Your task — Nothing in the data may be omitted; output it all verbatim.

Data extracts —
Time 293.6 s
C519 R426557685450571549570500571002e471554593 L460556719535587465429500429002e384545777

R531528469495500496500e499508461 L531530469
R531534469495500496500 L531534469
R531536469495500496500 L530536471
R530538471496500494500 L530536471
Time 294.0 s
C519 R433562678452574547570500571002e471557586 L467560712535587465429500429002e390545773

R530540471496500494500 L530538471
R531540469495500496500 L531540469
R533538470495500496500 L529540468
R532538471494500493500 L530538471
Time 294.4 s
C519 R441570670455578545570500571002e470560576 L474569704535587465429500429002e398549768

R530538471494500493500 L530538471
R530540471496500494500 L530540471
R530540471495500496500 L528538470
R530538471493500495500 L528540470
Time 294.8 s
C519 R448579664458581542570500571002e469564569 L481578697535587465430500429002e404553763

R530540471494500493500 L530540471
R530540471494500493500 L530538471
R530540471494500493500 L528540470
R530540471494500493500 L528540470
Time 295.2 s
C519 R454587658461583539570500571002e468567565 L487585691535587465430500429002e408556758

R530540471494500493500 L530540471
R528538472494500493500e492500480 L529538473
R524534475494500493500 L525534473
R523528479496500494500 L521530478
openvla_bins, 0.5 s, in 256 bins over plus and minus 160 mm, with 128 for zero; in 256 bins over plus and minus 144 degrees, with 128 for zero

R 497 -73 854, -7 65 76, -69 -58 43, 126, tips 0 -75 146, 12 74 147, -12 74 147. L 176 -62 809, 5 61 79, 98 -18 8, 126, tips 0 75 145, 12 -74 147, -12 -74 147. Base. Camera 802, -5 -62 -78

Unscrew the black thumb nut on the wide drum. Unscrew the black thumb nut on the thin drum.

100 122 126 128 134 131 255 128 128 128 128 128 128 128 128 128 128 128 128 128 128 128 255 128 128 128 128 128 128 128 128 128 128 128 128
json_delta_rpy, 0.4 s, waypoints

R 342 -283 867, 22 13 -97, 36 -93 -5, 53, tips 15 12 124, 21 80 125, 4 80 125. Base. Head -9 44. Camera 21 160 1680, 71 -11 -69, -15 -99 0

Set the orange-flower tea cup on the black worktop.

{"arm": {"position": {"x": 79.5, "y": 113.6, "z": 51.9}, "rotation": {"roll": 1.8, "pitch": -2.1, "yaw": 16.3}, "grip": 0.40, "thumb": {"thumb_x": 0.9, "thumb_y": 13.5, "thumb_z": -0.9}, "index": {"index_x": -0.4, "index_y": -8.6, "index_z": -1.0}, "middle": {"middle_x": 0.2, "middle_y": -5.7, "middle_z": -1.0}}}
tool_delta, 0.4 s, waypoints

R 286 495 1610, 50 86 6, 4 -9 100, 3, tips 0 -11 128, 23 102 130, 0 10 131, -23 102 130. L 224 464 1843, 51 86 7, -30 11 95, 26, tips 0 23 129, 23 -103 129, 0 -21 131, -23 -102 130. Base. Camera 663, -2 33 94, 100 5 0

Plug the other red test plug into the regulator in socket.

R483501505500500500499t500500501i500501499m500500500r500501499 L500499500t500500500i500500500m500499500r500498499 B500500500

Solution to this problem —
Time 293.6 s
C519 R426557685450571549570500571002e471554593 L460556719535587465429500429002e384545777

R531528469495500496500e499508461 L531530469
R531534469495500496500 L531534469
R531536469495500496500 L530536471
R530538471496500494500 L530536471
Time 294.0 s
C519 R433562678452574547570500571002e471557586 L467560712535587465429500429002e390545773

R530540471496500494500 L530538471
R531540469495500496500 L531540469
R533538470495500496500 L529540468
R532538471494500493500 L530538471
Time 294.4 s
C519 R441570670455578545570500571002e470560576 L474569704535587465429500429002e398549768

R530538471494500493500 L530538471
R530540471496500494500 L530540471
R530540471495500496500 L528538470
R530538471493500495500 L528540470
Time 294.8 s
C519 R448579664458581542570500571002e469564569 L481578697535587465430500429002e404553763

R530540471494500493500 L530540471
R530540471494500493500 L530538471
R530540471494500493500 L528540470
R530540471494500493500 L528540470
Time 295.2 s
C519 R454587658461583539570500571002e468567565 L487585691535587465430500429002e408556758

R530540471494500493500 L530540471
R528538472494500493500e492500480 L529538473
R524534475494500493500 L525534473
R523528479496500494500 L521530478
openvla_bins, 0.5 s, in 256 bins over plus and minus 160 mm, with 128 for zero; in 256 bins over plus and minus 144 degrees, with 128 for zero

R 497 -73 854, -7 65 76, -69 -58 43, 126, tips 0 -75 146, 12 74 147, -12 74 147. L 176 -62 809, 5 61 79, 98 -18 8, 126, tips 0 75 145, 12 -74 147, -12 -74 147. Base. Camera 802, -5 -62 -78

Unscrew the black thumb nut on the wide drum. Unscrew the black thumb nut on the thin drum.

100 122 126 128 134 131 255 128 128 128 128 128 128 128 128 128 128 128 128 128 128 128 255 128 128 128 128 128 128 128 128 128 128 128 128
json_delta_rpy, 0.4 s, waypoints

R 342 -283 867, 22 13 -97, 36 -93 -5, 53, tips 15 12 124, 21 80 125, 4 80 125. Base. Head -9 44. Camera 21 160 1680, 71 -11 -69, -15 -99 0

Set the orange-flower tea cup on the black worktop.

{"arm": {"position": {"x": 79.5, "y": 113.6, "z": 51.9}, "rotation": {"roll": 1.8, "pitch": -2.1, "yaw": 16.3}, "grip": 0.40, "thumb": {"thumb_x": 0.9, "thumb_y": 13.5, "thumb_z": -0.9}, "index": {"index_x": -0.4, "index_y": -8.6, "index_z": -1.0}, "middle": {"middle_x": 0.2, "middle_y": -5.7, "middle_z": -1.0}}}
tool_delta, 0.4 s, waypoints

R 286 495 1610, 50 86 6, 4 -9 100, 3, tips 0 -11 128, 23 102 130, 0 10 131, -23 102 130. L 224 464 1843, 51 86 7, -30 11 95, 26, tips 0 23 129, 23 -103 129, 0 -21 131, -23 -102 130. Base. Camera 663, -2 33 94, 100 5 0

Plug the other red test plug into the regulator in socket.

R483501505500500500499t500500501i500501499m500500500r500501499 L500499500t500500500i500500500m500499500r500498499 B500500500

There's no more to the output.